Lynch also added that a successful program should be focused on what it can realistically implement. He says it should provide education, engage the pharmacy and therapeutic committees to optimize the hospital formulary, and be creative about the opportunities available to the hospital.
Jezek says antimicrobial stewardship programs are a critical part of IDSA’s broader plan because overuse and misuse of antibiotics are “key drivers of resistance and healthcare costs.”
“AS programs can be very effective in improving patient outcomes,” she says. “Still, many healthcare facilities don’t have antimicrobial stewardship programs. This is an obvious goal.”
In September IDSA launched the U.S. Stakeholder Forum on Antimicrobial Resistance (S-FAR), a forum made up of more than 75 national organizations representing the healthcare profession, advocacy groups and the government.
According to the IDSA, the group’s foundational principles include: the U.S. being a leader in a “multi-pronged” effort to reduce the negative impact of antimicrobial resistance and creating a national plan to address antimicrobial resistance that is informed by regular engagement with non-governmental stakeholders.
“IDSA firmly believes that in order to effectively address the public health crisis of antimicrobial resistance, we must bring together a diverse set of stakeholders to work collaboratively and inform federal policy,” says Barbara E. Murray, MD, FIDSA, president of IDSA, in a press release. “We are encouraged by recent heightened federal interest in antimicrobial resistance, and believe now is a critical time to mobilize strong stakeholder voices to work with government leaders.”

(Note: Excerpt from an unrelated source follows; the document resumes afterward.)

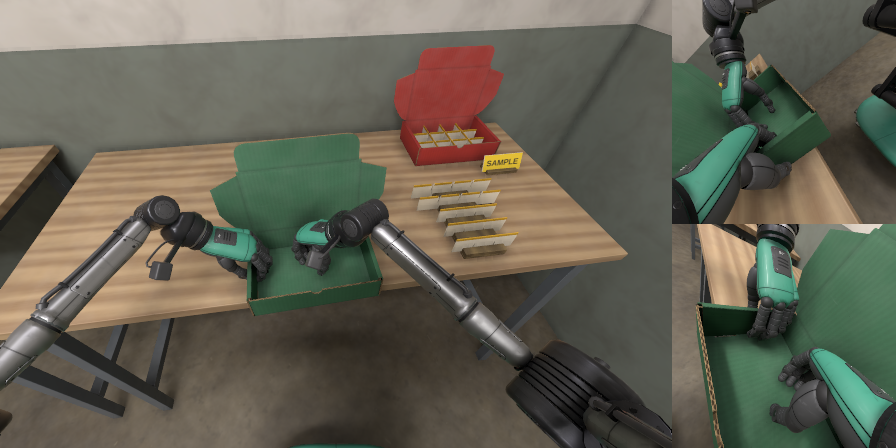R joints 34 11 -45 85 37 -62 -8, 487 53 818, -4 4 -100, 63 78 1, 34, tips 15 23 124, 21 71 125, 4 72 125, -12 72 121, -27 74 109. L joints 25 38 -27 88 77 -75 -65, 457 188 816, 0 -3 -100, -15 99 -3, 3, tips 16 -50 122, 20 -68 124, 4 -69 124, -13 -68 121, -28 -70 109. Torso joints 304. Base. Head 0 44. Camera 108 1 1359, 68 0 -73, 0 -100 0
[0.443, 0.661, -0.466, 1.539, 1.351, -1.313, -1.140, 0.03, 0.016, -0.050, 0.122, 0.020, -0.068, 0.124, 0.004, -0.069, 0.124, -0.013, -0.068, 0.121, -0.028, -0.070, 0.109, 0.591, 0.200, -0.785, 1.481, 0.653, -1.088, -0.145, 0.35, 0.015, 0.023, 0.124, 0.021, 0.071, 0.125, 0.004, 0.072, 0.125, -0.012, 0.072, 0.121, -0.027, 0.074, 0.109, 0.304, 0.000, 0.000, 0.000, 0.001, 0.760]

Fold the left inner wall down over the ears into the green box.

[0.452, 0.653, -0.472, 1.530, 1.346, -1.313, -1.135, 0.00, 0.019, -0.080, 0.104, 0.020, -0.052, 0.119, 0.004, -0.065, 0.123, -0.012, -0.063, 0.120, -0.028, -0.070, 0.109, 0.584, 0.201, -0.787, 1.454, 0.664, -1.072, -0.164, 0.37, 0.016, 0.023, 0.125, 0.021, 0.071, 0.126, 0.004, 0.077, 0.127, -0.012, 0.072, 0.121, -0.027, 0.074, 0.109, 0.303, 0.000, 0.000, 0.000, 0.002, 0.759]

The S-FAR partners convened in October at IDWeek, a joint meeting of SHEA, IDSA and the HIVMA.
Jezek says S-FAR aims to promote the development of new antibiotics and also the implementation of antimicrobial stewardship programs. She says because of federal interest, both in the administration and in Congress, the time to address antimicrobial resistance is now. And the government is obviously listening.

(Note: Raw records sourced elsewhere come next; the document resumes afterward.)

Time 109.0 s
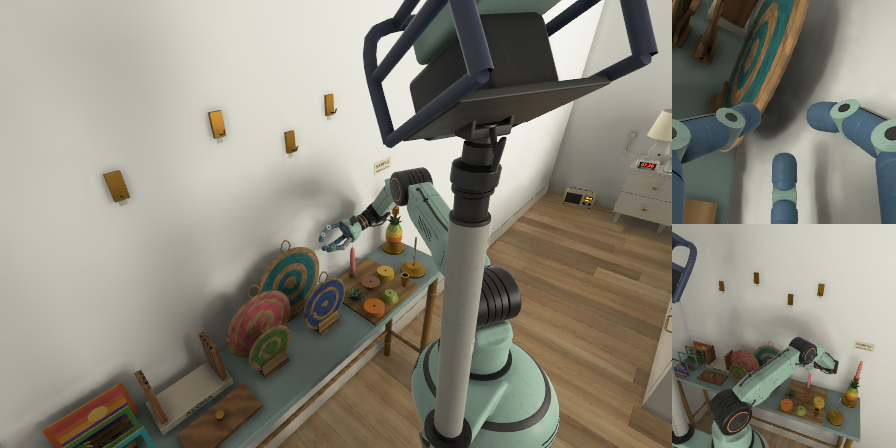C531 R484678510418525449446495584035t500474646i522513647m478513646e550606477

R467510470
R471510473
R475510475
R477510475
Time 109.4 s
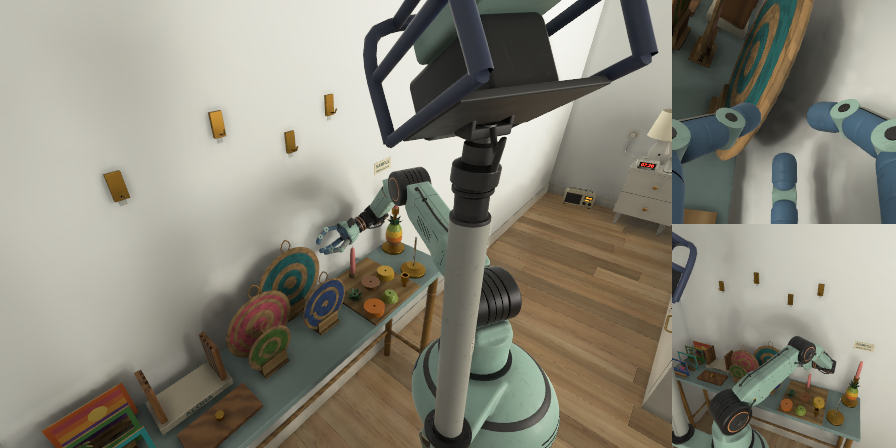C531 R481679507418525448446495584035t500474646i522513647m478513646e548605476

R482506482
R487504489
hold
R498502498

On Sept. 18 the president signed the Combatting Antibiotic-Resistant Bacteria Executive Order, directing federal departments and agencies to implement strategies to prevent and contain antibiotic-resistant infections.
“I think the administration’s actions were in response to a lot of advocacy that IDSA and various partners have done over many years to help raise urgency of this issue,” Jezek says. “I think the launch of S-FAR was one key component of that advocacy.”
The executive order was accompanied by a National Strategy on Combatting Antibiotic-Resistant Bacteria and a report from the President’s Council of Advisors on Science and Technology.
According to a White House press release, the National Strategy outlines five goals to be achieved by 2020: Slow the emergence and prevent the spread of resistant bacteria, strengthen national efforts to identify and report cases of antibiotic resistance, advance the development and use of rapid diagnostic tests, accelerate antibiotic research and development and improve international collaboration.
“We’re incredibly excited,” Jezek says. “We can’t declare victory and go home. There’s certainly a great deal to do.”
Congress followed up the administration’s efforts on Sept. 19 by holding a House Energy and Commerce Subcommittee on Health hearing on antibiotic resistance. At the hearing, government officials from the Food and Drug Administration (FDA), professors and IDSA president Barbara Murray testified before the congressional committee on the importance of the development of new antibiotics and strategies to curb antibiotic resistance.
Jezek says the congressional hearing could help further bipartisan efforts to pass the Antibiotic Development to Advance Patient Treatment Act of 2013 (ADAPT) later this year. The ADAPT Act, sponsored by Rep. Phil Gingrey (R-Ga.), would decrease certain pharmaceutical regulations to increase antibiotic research and development.
The act would allow pharmaceutical companies to utilize clinical trials on smaller populations to study new antibiotics for life-threatening infections.
“We’re really encouraged by the events of last week,” she says. “We recognize that there’s still a lot of work to be done, but we have the federal government’s attention.”